Introduction / Context:
Average speed questions are a staple of time, speed and distance topics in aptitude exams. Here, a car needs to cover 90 km in 2.5 hours, and we are asked to express the required average speed in metres per second (m/s). This demands both an understanding of how to compute average speed and how to convert from km/h to m/s accurately.
Given Data / Assumptions:
- Total distance to be covered = 90 km.
- Total time allowed = 2.5 hours.
- The car is assumed to travel at a constant average speed.
- We need the answer in m/s, not in km/h.
Concept / Approach:
The basic formula for average speed is:
average speed = total distance / total time
First we will find the average speed in kilometres per hour (km/h). After that, we will convert the result to metres per second (m/s) using the standard conversion:
1 km/h = 5 / 18 m/s
Step-by-Step Solution:
Step 1: Compute average speed in km/h.
Distance = 90 km, time = 2.5 hours.
Average speed (km/h) = 90 / 2.5.
2.5 = 5 / 2, so 90 / 2.5 = 90 * (2 / 5) = 180 / 5 = 36 km/h.
Step 2: Convert 36 km/h to m/s.
Speed in m/s = 36 * (5 / 18).
36 / 18 = 2, so speed = 2 * 5 = 10 m/s.
Therefore, the required average speed is 10 m/s.
Verification / Alternative check:
We can check quickly by reversing the process. Convert 10 m/s back to km/h:
speed (km/h) = 10 * (18 / 5) = 10 * 3.6 = 36 km/h.
Now confirm that a car travelling at 36 km/h for 2.5 hours covers 90 km:
distance = speed * time = 36 * 2.5 = 36 * (5 / 2) = 90 km.
This matches the original distance, so our answer is consistent.

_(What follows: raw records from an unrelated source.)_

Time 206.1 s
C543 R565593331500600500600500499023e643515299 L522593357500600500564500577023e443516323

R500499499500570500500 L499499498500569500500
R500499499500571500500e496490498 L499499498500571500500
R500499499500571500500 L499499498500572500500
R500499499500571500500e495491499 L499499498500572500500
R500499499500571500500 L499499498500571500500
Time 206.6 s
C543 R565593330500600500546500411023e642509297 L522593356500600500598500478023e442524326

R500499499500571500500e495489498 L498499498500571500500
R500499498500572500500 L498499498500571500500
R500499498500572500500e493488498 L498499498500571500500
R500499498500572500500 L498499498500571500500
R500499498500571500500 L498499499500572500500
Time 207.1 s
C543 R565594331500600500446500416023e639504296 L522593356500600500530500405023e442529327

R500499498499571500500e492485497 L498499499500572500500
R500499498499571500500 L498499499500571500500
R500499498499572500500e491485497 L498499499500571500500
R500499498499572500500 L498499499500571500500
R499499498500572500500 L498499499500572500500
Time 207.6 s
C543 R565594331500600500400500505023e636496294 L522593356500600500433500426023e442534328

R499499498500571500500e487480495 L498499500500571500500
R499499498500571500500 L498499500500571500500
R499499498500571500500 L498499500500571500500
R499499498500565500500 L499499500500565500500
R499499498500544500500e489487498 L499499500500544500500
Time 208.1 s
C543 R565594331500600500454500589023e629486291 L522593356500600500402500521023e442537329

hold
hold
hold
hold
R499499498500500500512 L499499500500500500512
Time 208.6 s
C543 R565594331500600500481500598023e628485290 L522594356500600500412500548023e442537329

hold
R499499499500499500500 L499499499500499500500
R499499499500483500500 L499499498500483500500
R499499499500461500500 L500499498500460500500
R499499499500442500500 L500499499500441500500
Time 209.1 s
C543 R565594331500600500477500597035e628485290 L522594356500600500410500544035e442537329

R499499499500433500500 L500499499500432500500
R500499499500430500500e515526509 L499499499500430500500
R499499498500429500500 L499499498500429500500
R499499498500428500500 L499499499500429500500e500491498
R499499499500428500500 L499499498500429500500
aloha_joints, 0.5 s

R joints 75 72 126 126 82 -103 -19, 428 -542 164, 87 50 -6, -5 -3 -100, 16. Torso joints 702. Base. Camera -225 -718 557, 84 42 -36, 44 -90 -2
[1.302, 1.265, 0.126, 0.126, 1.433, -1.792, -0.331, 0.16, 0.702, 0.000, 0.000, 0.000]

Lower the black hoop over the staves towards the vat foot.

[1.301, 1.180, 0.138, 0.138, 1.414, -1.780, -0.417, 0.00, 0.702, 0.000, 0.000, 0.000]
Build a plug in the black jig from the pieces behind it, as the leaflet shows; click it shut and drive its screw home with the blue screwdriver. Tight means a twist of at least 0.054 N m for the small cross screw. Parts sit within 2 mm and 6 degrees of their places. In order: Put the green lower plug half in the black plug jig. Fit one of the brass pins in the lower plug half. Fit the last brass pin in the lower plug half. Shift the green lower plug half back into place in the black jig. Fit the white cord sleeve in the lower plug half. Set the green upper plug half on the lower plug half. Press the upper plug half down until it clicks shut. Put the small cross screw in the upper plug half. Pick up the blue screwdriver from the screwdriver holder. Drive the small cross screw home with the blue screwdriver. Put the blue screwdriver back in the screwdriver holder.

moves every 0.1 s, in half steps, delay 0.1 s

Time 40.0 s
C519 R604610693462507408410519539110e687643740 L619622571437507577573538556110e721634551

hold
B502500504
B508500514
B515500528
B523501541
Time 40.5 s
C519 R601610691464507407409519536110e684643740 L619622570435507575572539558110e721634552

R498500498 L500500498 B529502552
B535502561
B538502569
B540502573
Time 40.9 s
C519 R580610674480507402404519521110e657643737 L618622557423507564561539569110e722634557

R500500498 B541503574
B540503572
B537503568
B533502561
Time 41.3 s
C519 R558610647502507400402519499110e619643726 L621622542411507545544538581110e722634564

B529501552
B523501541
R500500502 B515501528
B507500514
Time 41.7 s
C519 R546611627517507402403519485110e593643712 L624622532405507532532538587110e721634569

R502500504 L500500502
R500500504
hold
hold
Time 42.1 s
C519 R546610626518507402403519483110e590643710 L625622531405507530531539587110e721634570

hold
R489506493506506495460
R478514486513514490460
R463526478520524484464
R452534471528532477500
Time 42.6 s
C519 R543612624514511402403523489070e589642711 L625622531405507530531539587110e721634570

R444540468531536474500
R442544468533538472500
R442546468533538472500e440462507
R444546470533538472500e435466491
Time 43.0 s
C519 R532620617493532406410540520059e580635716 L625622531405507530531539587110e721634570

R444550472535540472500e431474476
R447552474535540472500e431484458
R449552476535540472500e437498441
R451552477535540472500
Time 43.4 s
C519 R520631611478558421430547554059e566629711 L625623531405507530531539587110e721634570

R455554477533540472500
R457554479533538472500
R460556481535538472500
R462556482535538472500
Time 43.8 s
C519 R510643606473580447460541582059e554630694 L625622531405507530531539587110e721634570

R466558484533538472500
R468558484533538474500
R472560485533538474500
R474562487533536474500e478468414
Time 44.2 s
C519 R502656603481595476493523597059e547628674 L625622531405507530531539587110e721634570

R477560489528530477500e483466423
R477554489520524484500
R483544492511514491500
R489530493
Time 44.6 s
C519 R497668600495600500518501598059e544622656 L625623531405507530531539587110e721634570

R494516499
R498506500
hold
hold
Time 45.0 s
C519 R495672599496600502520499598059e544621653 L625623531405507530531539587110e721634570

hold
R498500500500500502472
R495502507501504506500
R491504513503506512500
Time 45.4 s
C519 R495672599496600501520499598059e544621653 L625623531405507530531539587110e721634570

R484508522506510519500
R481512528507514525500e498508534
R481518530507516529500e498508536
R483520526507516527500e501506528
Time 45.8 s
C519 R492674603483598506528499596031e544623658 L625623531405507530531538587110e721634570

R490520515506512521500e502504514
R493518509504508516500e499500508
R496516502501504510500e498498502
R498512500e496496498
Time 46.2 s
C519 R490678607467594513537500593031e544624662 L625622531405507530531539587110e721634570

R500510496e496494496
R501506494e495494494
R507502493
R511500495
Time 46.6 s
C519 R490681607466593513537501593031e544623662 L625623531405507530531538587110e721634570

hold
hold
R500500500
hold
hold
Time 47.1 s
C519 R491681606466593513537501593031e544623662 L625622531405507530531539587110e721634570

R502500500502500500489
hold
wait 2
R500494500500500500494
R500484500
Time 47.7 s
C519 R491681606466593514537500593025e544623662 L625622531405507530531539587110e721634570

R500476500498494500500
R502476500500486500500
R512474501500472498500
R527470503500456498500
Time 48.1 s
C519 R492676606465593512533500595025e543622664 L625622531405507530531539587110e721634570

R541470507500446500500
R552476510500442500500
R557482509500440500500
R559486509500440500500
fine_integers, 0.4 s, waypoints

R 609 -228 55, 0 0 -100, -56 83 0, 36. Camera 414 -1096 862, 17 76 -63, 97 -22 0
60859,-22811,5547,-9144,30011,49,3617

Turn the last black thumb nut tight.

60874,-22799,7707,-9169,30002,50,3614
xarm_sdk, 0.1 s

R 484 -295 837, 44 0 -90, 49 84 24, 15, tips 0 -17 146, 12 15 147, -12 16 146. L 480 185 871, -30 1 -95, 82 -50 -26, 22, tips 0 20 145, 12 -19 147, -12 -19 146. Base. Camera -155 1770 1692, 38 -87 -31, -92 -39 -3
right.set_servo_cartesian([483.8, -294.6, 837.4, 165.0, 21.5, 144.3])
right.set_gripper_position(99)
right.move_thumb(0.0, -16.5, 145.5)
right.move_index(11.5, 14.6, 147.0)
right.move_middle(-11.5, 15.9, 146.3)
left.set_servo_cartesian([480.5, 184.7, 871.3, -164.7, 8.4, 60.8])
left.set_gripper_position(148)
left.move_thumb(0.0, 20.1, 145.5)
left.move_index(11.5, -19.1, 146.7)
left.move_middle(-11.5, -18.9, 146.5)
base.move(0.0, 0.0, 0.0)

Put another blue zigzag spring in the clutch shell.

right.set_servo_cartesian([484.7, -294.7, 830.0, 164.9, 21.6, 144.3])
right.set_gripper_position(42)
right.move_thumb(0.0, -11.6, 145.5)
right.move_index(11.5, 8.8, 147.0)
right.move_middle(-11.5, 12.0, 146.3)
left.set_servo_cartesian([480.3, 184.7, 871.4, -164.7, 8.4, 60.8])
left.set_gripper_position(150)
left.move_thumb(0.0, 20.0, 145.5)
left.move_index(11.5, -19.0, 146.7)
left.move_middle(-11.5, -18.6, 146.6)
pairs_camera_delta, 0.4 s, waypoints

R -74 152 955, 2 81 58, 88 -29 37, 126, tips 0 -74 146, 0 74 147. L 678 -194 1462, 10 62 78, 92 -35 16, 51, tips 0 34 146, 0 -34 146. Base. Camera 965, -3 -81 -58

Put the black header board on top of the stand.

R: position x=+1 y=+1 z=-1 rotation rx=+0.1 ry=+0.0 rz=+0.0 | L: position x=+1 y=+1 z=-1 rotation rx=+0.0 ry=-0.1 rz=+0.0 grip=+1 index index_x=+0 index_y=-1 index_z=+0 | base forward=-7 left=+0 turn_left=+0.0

Why Other Options Are Wrong:
12 m/s corresponds to 43.2 km/h, which would cover more than 90 km in 2.5 hours.
15 m/s corresponds to 54 km/h and would also cover a greater distance than needed.
20 m/s is 72 km/h, which is much faster and would cover 180 km in 2.5 hours.
8 m/s is 28.8 km/h, which is too slow and would cover only 72 km in 2.5 hours.
Only 10 m/s exactly matches a 90 km journey completed in 2.5 hours.
Common Pitfalls:
A common mistake is to convert 2.5 hours into minutes or seconds unnecessarily and then mis-handle the units. Another error is to use an incorrect conversion factor between km/h and m/s, such as 18 / 5 instead of 5 / 18, which reverses the conversion. Some learners also mistakenly average speeds or times directly without using the correct formula. Here the calculation is straightforward as long as you compute 90 / 2.5 correctly and then convert units carefully.
Final Answer:
The car must travel at an average speed of
10 m/s to cover 90 km in 2.5 hours.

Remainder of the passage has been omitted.